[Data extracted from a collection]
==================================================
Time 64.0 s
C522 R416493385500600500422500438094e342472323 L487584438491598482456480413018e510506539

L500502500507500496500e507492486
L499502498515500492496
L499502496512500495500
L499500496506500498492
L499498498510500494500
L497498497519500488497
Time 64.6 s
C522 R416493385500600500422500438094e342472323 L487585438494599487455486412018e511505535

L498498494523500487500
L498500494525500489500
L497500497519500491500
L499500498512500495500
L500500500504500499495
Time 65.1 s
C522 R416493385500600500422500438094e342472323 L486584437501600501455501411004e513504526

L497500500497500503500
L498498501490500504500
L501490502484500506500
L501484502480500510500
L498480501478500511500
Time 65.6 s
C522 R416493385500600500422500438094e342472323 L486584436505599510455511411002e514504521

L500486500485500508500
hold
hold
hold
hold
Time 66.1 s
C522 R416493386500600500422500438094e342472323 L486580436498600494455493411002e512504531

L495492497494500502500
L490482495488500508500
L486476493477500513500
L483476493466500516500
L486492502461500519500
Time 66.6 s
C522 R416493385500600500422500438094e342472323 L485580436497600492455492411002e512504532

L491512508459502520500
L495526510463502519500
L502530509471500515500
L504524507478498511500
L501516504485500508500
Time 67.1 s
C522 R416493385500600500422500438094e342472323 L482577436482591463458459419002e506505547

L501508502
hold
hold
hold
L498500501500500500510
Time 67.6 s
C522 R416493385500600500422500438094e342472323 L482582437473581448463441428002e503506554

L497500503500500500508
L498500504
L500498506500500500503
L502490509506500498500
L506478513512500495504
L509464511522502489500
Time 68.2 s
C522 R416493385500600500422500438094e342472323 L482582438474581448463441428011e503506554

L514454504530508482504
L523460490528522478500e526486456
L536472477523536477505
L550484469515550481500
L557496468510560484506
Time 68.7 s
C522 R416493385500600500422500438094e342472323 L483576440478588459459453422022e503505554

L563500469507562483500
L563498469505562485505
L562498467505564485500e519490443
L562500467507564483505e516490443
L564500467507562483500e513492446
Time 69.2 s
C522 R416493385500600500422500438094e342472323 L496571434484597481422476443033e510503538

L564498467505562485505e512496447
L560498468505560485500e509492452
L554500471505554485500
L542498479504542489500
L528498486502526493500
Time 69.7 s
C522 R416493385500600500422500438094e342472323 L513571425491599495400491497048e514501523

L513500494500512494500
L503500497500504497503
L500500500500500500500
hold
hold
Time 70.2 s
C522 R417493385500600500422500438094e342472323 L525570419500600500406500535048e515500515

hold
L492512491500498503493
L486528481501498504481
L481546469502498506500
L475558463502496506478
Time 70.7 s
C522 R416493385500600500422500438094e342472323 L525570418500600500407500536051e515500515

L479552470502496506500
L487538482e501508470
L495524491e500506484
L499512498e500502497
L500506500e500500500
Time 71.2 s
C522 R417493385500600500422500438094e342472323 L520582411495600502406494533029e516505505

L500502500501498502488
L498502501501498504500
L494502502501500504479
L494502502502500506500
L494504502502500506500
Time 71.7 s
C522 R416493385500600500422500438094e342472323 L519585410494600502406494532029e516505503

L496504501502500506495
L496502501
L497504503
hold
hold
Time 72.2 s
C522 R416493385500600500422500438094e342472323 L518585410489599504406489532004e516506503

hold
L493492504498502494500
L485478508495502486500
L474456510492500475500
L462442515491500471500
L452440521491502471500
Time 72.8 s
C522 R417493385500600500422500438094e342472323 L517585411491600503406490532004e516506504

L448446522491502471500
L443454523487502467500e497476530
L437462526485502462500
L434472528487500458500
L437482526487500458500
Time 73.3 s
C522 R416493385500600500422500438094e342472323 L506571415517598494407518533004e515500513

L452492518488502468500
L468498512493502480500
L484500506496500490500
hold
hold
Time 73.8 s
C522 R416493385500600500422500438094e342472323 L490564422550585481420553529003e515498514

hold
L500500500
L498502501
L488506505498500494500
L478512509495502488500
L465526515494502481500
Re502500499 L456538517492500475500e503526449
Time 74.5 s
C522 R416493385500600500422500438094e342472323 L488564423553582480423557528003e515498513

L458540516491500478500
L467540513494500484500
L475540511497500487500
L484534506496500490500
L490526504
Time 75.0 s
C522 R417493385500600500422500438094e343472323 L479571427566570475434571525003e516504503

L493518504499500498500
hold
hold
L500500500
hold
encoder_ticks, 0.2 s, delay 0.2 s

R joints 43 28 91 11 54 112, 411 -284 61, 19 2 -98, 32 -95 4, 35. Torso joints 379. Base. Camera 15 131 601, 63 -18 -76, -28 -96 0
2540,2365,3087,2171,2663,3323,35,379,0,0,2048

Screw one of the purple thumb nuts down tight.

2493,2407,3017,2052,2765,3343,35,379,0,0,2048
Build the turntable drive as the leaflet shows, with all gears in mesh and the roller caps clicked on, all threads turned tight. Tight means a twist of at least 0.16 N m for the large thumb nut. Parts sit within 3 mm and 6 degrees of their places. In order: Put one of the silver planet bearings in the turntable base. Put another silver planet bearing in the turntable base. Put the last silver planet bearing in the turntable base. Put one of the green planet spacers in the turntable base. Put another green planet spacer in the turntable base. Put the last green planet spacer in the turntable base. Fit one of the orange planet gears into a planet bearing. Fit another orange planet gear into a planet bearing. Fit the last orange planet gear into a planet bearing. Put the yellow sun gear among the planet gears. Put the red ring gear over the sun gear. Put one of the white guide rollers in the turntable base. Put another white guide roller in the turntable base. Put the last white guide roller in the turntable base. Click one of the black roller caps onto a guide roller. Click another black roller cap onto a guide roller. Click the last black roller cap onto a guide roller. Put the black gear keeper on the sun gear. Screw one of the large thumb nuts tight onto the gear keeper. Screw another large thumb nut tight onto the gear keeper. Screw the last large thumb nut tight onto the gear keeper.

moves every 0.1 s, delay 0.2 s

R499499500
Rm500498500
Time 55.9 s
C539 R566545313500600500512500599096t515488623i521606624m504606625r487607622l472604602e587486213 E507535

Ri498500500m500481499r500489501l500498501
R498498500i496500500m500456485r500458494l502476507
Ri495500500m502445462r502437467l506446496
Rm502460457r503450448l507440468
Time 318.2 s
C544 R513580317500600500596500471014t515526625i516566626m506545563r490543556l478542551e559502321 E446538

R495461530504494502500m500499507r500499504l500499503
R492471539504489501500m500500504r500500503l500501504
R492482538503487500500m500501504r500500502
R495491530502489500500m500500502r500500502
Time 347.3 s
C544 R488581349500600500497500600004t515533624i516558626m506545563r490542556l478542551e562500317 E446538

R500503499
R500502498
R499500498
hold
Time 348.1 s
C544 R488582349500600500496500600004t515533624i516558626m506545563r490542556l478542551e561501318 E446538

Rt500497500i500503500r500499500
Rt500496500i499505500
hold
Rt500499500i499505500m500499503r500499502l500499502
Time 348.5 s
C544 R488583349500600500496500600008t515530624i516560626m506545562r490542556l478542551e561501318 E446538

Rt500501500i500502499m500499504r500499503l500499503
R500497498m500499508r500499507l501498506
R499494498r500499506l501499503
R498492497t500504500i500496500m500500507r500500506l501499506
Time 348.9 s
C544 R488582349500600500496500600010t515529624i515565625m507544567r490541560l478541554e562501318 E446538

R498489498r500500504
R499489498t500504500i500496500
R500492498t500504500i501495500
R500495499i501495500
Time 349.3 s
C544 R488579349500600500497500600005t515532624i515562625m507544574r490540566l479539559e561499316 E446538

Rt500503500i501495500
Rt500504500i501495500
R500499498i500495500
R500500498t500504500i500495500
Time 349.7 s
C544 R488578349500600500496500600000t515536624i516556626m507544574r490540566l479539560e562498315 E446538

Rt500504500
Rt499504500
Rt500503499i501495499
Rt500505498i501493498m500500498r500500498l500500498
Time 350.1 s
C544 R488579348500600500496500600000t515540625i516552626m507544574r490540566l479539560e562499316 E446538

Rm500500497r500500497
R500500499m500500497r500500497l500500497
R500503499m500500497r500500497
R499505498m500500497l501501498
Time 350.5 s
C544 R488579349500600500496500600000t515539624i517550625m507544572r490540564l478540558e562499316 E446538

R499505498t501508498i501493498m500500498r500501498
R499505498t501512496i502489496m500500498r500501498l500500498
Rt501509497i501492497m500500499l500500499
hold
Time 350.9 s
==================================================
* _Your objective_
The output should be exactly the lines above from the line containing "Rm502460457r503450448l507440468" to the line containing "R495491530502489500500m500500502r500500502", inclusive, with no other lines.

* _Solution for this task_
Rm502460457r503450448l507440468
Time 318.2 s
C544 R513580317500600500596500471014t515526625i516566626m506545563r490543556l478542551e559502321 E446538

R495461530504494502500m500499507r500499504l500499503
R492471539504489501500m500500504r500500503l500501504
R492482538503487500500m500501504r500500502
R495491530502489500500m500500502r500500502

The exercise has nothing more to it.